Imagine this: Everything’s going well. You feel healthy. Happy. Even high. (Mostly because you’re smoking weed.) Your friends are funny. The music is good. The weather is nice. But as soon as you finish your blunt or clear your bong, your typically inconspicuous contact lenses, intended to gift you with sight, suddenly become dry. This, in turn, transforms your eyes into sandpaper. The agony of your Saharan eyeballs isn’t fatal, but it definitely puts everything in reverse: You feel sorta shitty. Your friends annoy you. The music is too loud. The weather (and your mood) turn dark.

And while “my contacts are bugging me” is an excellent excuse to call any night quits early, I’ve had to go home and lubricate my thirsty little sockets way too many times lately. I’m not alone either:

“Sometimes after smoking weed, the dry-eye thing is so intense I can’t even watch TV,” a friend tells me. “And sometimes I get high and rub my eyes so crazy that I dislodge or tear my contact.”

Ew.

But while weed is often associated with red eyes, the whole dryness thing is less often explained. And when it comes to conditions like glaucoma, weed is thought of as helpful medicine. So what gives?

“Marijuana can have significant impacts on vision and the eyes — including changing the eye pressure, lowering peripheral vision and creating redness of the eyes,” the Eye Doctor Guide explains. “Its sensory effects can change the way the body perceives things, even if vision levels aren’t actually altered.”

Basically, getting high fucks with more than just your consciousness. It alters how you literally see things. In this case, though, it’s the smoke itself — more than the THC included in that cloud — that causes so many eye problems for 420 fanatics. “Smokers increase their risk three-fold in their chance to suffer from age-related Macular Degeneration,” writes John Lahr, the medical director for EyeMed Vision Care. Macular Degeneration occurs when the retina is eroded at its center, the most common cause of vision loss in Americans 65 and older.

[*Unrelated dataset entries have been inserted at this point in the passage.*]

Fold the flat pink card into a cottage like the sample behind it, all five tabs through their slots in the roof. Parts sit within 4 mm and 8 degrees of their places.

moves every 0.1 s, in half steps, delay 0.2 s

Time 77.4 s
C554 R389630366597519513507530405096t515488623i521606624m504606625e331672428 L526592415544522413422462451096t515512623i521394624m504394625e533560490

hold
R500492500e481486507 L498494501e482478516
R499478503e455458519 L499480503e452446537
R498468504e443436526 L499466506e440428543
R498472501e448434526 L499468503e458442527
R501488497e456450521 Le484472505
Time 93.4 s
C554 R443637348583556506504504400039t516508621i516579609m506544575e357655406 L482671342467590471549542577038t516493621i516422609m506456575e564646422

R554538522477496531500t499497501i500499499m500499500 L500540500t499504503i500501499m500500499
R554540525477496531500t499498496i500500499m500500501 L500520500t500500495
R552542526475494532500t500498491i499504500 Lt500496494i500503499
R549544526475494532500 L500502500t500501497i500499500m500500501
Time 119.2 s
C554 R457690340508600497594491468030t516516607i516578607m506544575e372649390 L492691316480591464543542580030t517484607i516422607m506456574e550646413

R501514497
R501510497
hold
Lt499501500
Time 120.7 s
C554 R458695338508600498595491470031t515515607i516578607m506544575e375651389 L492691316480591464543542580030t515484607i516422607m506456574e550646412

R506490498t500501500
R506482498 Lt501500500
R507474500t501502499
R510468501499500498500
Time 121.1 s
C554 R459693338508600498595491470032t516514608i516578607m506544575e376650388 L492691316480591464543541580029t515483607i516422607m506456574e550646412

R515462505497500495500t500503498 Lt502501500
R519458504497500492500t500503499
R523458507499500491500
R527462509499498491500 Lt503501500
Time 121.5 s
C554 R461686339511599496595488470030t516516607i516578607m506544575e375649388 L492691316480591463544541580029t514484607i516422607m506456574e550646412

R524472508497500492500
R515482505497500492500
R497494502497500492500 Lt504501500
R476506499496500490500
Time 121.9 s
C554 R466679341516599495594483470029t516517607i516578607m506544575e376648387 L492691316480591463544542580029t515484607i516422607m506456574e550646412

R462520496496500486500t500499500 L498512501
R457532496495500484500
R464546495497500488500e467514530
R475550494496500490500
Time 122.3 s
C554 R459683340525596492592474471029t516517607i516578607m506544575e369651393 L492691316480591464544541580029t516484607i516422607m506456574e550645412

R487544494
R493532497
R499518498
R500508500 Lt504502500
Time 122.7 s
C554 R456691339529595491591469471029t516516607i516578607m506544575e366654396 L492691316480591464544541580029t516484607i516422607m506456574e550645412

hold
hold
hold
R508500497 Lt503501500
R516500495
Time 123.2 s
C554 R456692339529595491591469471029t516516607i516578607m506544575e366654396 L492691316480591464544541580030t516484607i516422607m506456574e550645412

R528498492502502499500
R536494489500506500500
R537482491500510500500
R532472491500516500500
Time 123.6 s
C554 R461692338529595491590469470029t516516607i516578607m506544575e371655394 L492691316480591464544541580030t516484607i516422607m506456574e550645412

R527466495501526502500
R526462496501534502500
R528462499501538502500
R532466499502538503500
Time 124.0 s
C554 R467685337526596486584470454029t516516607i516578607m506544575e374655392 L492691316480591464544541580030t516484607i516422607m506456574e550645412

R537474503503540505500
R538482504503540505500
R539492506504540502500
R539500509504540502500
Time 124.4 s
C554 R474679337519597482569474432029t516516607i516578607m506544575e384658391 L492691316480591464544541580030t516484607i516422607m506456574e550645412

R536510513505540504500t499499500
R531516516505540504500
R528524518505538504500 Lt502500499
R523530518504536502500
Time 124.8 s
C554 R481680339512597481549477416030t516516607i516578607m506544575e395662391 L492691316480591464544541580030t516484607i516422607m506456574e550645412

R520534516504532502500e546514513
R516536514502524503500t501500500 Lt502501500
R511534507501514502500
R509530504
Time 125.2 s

Dry eyes, of course, start much earlier. “Although smoking is harmful to anybody’s eyes, certain risks are increased if you wear contact lenses and smoke,” Contacts Direct warns. “When a person smokes, natural tears can no longer keep up with the smoke and contacts covering the eye. The eyes will quickly turn red, dry and scratchy. Smokers are twice as likely to suffer from dry eyes and dry eyes can lead to corneal ulcerations, which eventually lead to blindness.”

It also can be difficult to remove contact lenses once you’re high, because there’s not enough moisture to comfortably grab them without risking scratches and tears. “I’ve gotten high and tried to put a contact into an eye with a contact,” my same friend tells me. “I’ve had the opposite experience, too — where I try to take one out that I wasn’t wearing in the first place.”

So do yourself a favor this weekend: Pop out your contacts before you smoke and get high while wearing glasses. Everything will become so much clearer.